In 927, Sancho granted Gutier the villa of Villare, which neighboured Gutier's house in Vilanova dos Infantes. Gutier's son Rudesind later built the abbey of Celanova on the land at Villare. Besides his house or palace (domus) at Vilanova, Gutier owned another at Portomarín.

Upon Sancho's death in 929, Alfonso IV took over direct rule in Galicia.

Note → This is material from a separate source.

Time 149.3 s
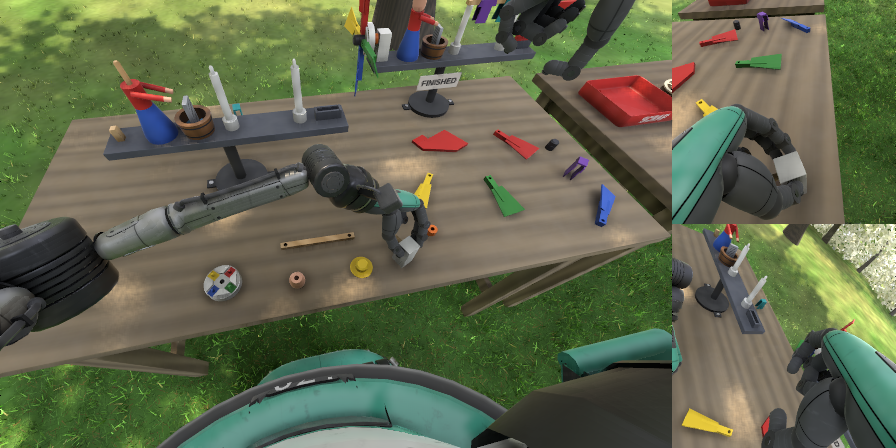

On 16 August, he rewarded Gutier for his continued support with rule over six counties (Note: The word for a county in contemporary Galician documents is conmisso or commissum (plural commissa). On the institution, see Julio Puyol, Orígenes del Reino de León y de sus instituciones políticas (Madrid: 1926), p. 176.) in Galicia: Quiroga, Santiago de Castillón, Lor, Saviñao, Louseiro and Ortigueira. The first five were all located within the Terra de Lemos not far from Lugo, while Ortigueira is on the northern coast. All are in Galicia. A document of 942, written after the death of Gutier and his brother Arias, show that they had once governed even more counties (commissa) and deaneries (decanías). (Note: These were rural properties belonging to monasteries.) The document mentions Lor and Quiroga, but also lists Bubal, Ladra, Limia, Paramo, Salnés, Sorga and Triós in Galicia, as well as Refojos de Leza further south in the county of Portugal.

Gutier witnessed many other royal acts of Alfonso IV until his overthrow by his younger brother, Ramiro II in 931. Gutier may have had a large role in Alfonso's overthrow, since he witnessed many acts of Ramiro from 931 until his death. By contrast most of the magnates who backed Alfonso against his brother were marginalized following Ramiro's victory.